I think it was, anyway.
The black swan in question is the allegations about Standard Chartered (OTCPK:SCBFF) doing business with Iran and the trouble the bank could get into if true. The point of this article will not be to try to dissect the story, but rather explore the nature of getting blindsided by this sort of story that ends up taking a stock down a lot all at once.
Over the years I have been very specific about my belief in targeting individual stocks at 2%-3% of a portfolio in most instances. If Standard Chartered is accused of dealing with Iran and it is denying it, then there is a very good chance that this was not reasonably analyzable -- which is why I think this story counts as a black swan. Maybe this will be nothing and the stock will go back to where it was, in which case it will have been a black swan that just resulted in a bad week.
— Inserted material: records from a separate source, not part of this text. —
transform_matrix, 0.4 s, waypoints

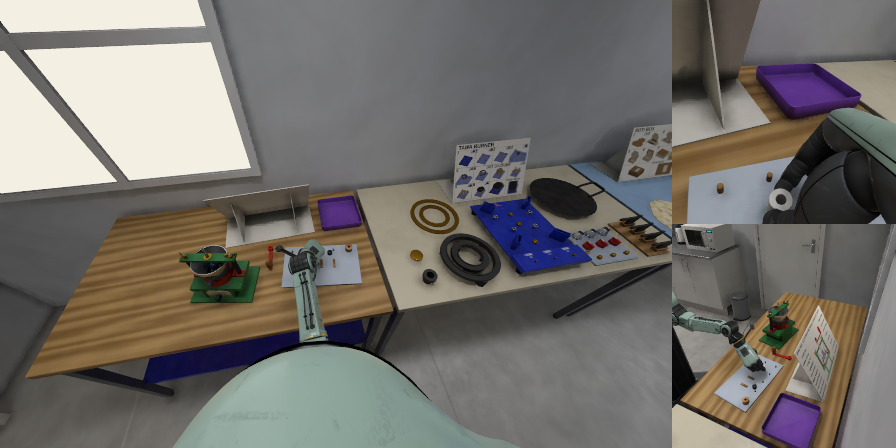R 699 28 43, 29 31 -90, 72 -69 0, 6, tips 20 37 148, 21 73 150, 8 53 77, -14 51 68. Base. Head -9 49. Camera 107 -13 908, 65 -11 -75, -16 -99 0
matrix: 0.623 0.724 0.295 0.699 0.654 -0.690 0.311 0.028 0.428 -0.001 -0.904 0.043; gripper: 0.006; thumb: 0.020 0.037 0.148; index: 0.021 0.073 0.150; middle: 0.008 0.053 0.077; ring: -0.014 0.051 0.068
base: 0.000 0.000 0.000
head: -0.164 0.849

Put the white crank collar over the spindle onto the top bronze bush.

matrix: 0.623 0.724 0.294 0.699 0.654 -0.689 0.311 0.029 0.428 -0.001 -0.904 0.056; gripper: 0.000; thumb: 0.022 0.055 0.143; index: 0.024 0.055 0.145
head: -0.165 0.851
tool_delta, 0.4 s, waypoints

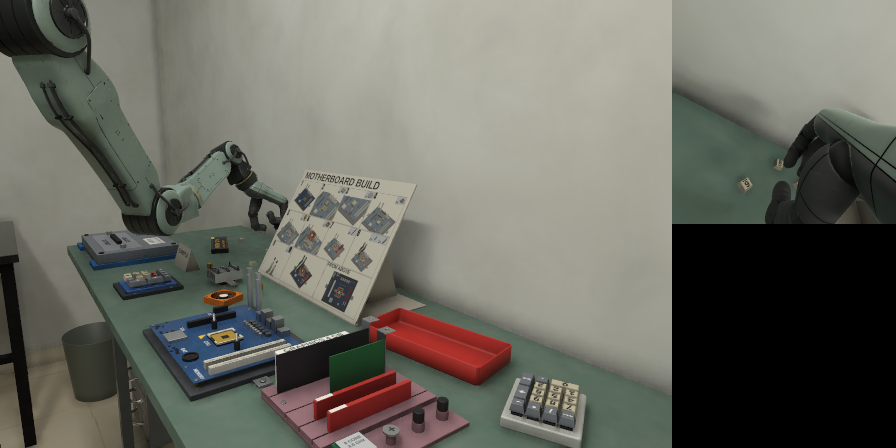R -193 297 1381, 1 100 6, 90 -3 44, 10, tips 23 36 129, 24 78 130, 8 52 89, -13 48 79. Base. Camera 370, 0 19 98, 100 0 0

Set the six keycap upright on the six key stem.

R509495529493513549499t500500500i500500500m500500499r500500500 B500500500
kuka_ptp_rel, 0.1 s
There are plenty of investors who prefer to have much larger allocations to their favorite stock picks, like 8%-10%. One observation I've made is that in a diversified portfolio of stocks there will be one that turns out to be the best performer over some random period of time, and one that will be the worst performer over the same random period of time. Layer on top of that that no one can be correct 100% of the time and you realize there is a good chance the worst performer will, in fact, go down. If you knew ahead of time that a stock would go down and be the worst performer, then you probably would not buy it.
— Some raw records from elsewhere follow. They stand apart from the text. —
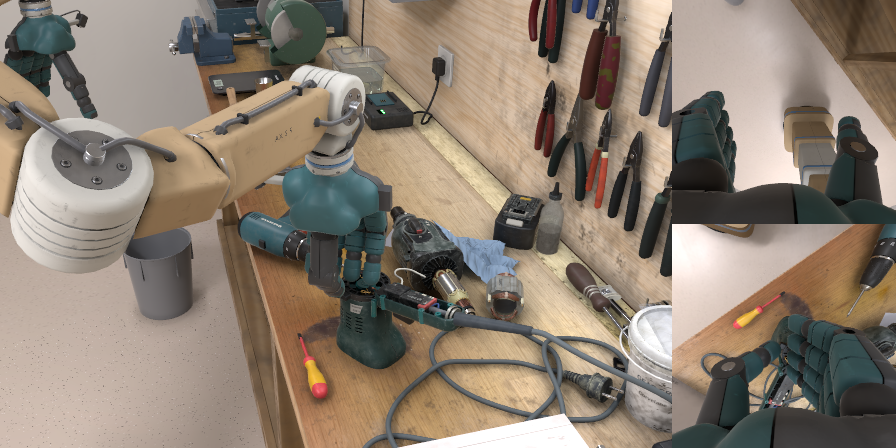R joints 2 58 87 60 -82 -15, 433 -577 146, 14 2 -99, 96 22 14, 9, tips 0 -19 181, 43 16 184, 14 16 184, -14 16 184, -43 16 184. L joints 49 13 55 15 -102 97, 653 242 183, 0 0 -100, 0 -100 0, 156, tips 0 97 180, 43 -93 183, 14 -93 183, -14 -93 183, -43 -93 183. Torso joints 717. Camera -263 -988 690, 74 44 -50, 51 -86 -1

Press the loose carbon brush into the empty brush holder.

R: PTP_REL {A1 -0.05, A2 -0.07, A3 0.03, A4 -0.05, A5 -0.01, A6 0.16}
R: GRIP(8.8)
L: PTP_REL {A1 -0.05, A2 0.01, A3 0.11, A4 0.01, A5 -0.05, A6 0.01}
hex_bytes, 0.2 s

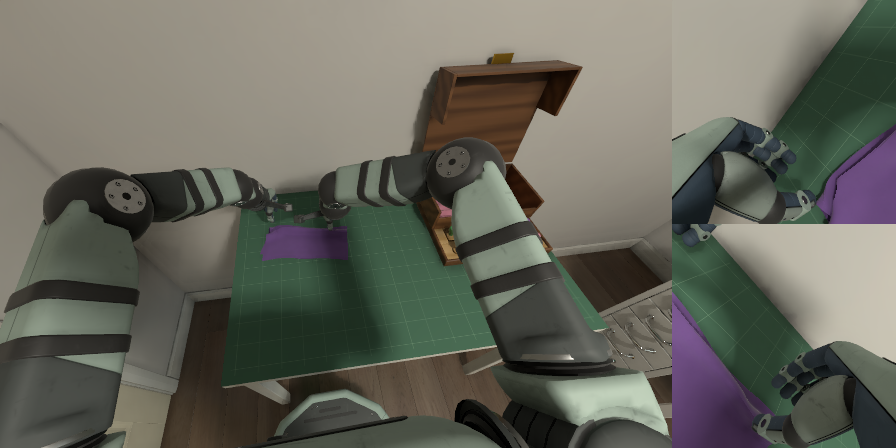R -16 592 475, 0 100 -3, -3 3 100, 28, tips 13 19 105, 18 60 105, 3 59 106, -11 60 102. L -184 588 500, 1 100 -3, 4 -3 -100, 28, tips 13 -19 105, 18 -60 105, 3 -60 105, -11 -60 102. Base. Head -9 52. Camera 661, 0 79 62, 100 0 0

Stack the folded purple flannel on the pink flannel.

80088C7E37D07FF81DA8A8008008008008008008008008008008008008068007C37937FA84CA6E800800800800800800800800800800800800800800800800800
If you can't know what the worst-performing stock will be, then how would know what the best-performing stock will be? If you use more than 10-15 individual stocks at a time in your portfolio mix, how often have you been surprised by what the top performer was for some period of time?
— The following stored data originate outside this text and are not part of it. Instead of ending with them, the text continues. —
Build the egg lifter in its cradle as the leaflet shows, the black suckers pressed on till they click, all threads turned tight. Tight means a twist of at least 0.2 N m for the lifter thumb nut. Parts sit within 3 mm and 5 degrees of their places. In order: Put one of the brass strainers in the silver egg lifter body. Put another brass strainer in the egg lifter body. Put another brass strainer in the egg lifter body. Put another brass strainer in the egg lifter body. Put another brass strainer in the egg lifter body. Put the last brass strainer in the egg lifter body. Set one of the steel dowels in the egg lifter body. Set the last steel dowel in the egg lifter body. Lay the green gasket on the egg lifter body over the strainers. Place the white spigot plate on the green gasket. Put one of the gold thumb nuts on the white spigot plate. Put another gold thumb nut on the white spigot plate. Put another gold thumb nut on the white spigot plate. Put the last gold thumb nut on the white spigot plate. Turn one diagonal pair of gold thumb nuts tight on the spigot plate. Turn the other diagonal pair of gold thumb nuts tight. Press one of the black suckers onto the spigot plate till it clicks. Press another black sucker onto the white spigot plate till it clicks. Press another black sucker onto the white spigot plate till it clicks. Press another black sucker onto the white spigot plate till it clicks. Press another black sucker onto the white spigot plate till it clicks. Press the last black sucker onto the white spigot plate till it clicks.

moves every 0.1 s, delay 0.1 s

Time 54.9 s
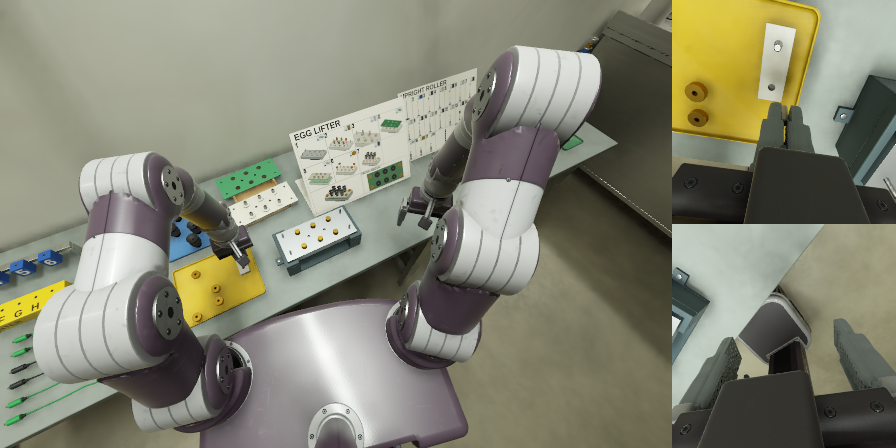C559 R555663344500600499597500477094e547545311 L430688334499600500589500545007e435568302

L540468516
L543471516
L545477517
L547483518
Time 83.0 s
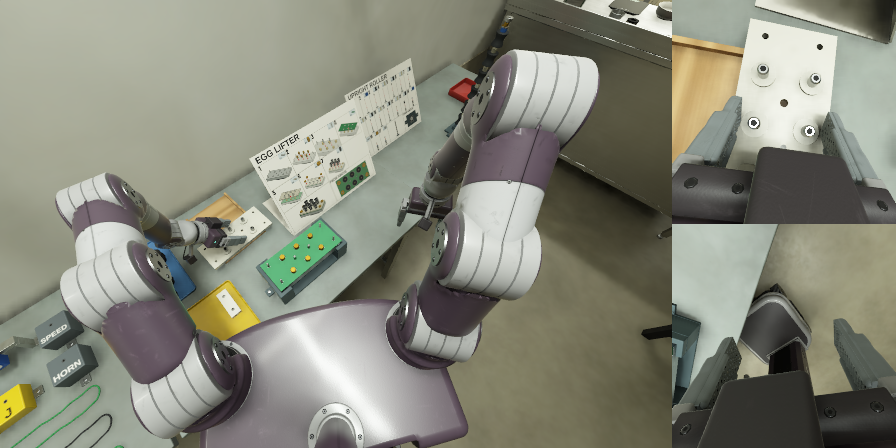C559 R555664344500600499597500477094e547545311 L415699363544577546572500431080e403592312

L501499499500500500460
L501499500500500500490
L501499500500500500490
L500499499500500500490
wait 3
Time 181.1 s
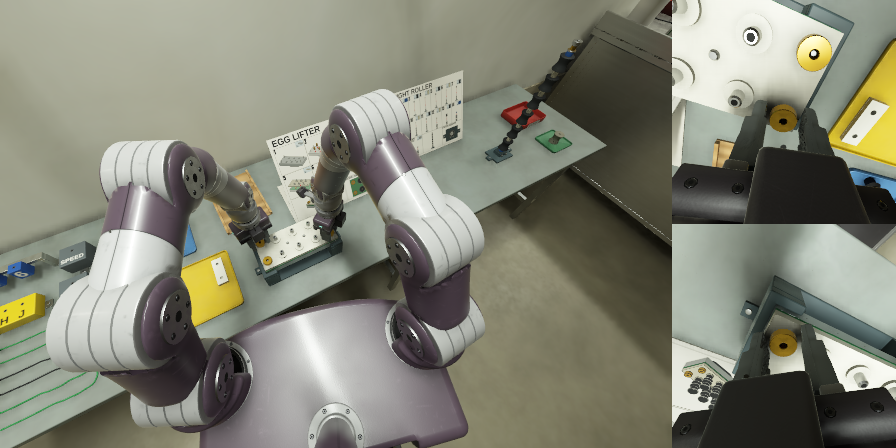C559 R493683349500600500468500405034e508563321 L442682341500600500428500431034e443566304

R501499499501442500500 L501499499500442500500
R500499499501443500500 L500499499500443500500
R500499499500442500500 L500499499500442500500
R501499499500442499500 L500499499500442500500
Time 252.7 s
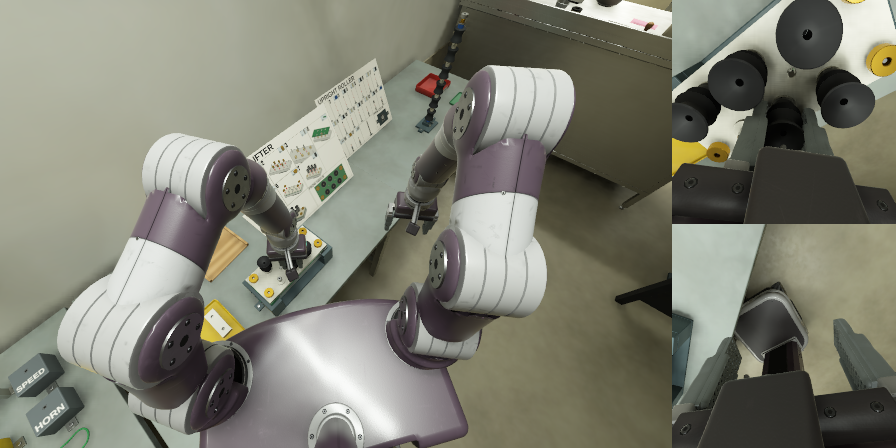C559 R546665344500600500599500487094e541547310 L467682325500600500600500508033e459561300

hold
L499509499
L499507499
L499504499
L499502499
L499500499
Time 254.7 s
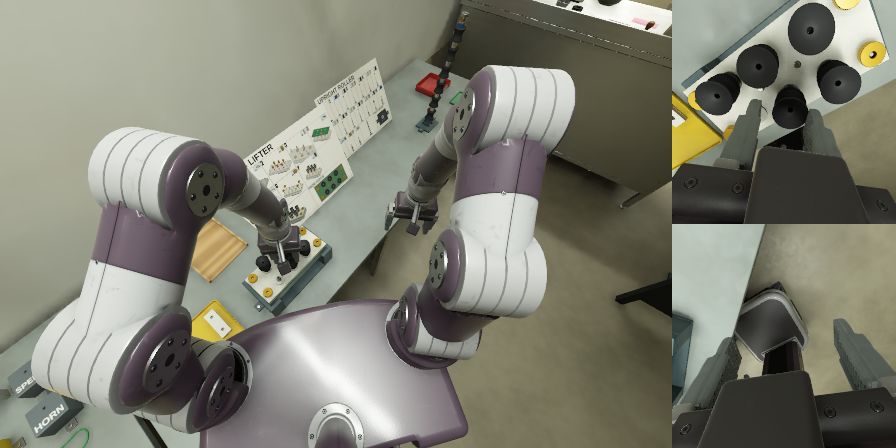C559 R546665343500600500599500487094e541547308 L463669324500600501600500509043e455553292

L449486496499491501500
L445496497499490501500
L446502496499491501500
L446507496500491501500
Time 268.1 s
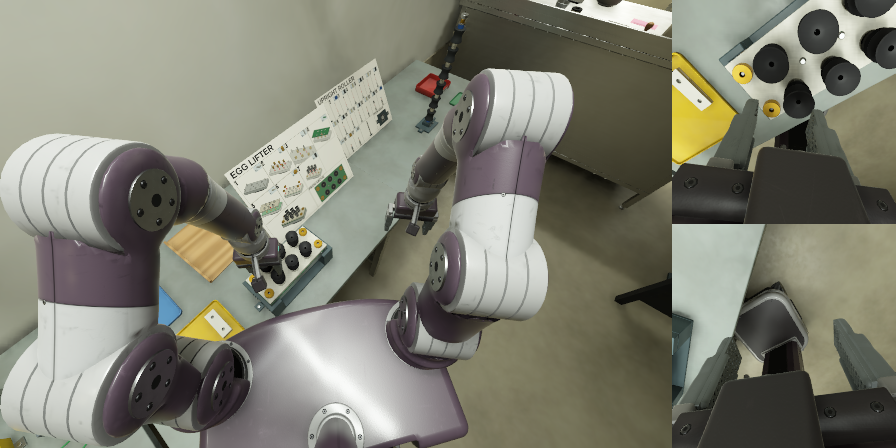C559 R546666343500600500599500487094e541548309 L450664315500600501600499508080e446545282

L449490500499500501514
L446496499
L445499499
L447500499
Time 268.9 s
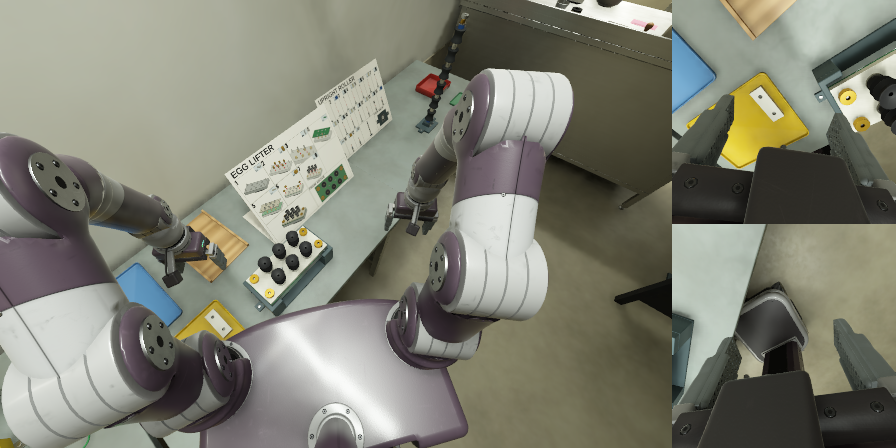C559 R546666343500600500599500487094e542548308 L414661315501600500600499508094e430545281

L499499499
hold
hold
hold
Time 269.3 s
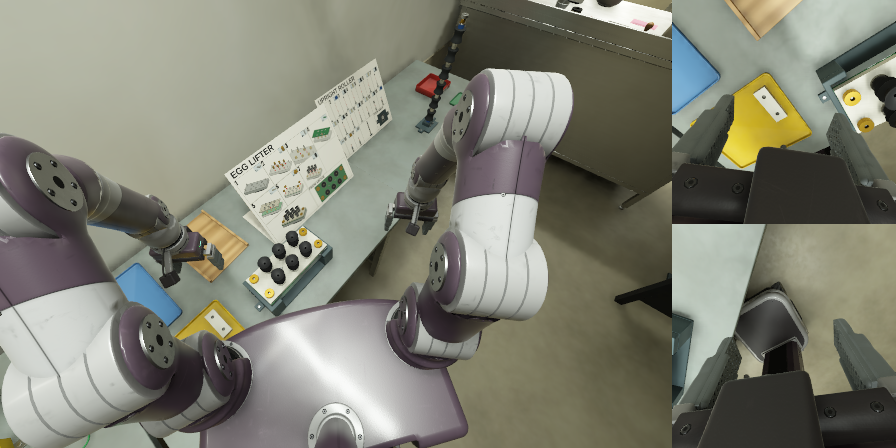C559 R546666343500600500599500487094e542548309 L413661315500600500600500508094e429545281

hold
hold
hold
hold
This is why I prefer 2%-3%. When a Standard Chartered-like event happens you won't get blown up, and when something does fantastically well, a 2%-3% starting point is large enough to be meaningful to the entire portfolio.
The other aspect to this type of story is the extent to which it is yet another anecdote that scares people away from individual stocks in favor of funds (obviously, if the stock fully recovers in a week it wouldn't scare too many people). The ETF landscape is continually evolving to offer new access, but there is still room for individual stocks to make for a more complete portfolio. ETFs could be the core with a few stocks to serve as the explorers, or a portfolio could consist of a diversified set of ETFs with a few individual stocks to add a higher dividend yield.
ETFs definitely can get a portfolio most of the way there, but individual stocks are still a crucial component (most of the time) too.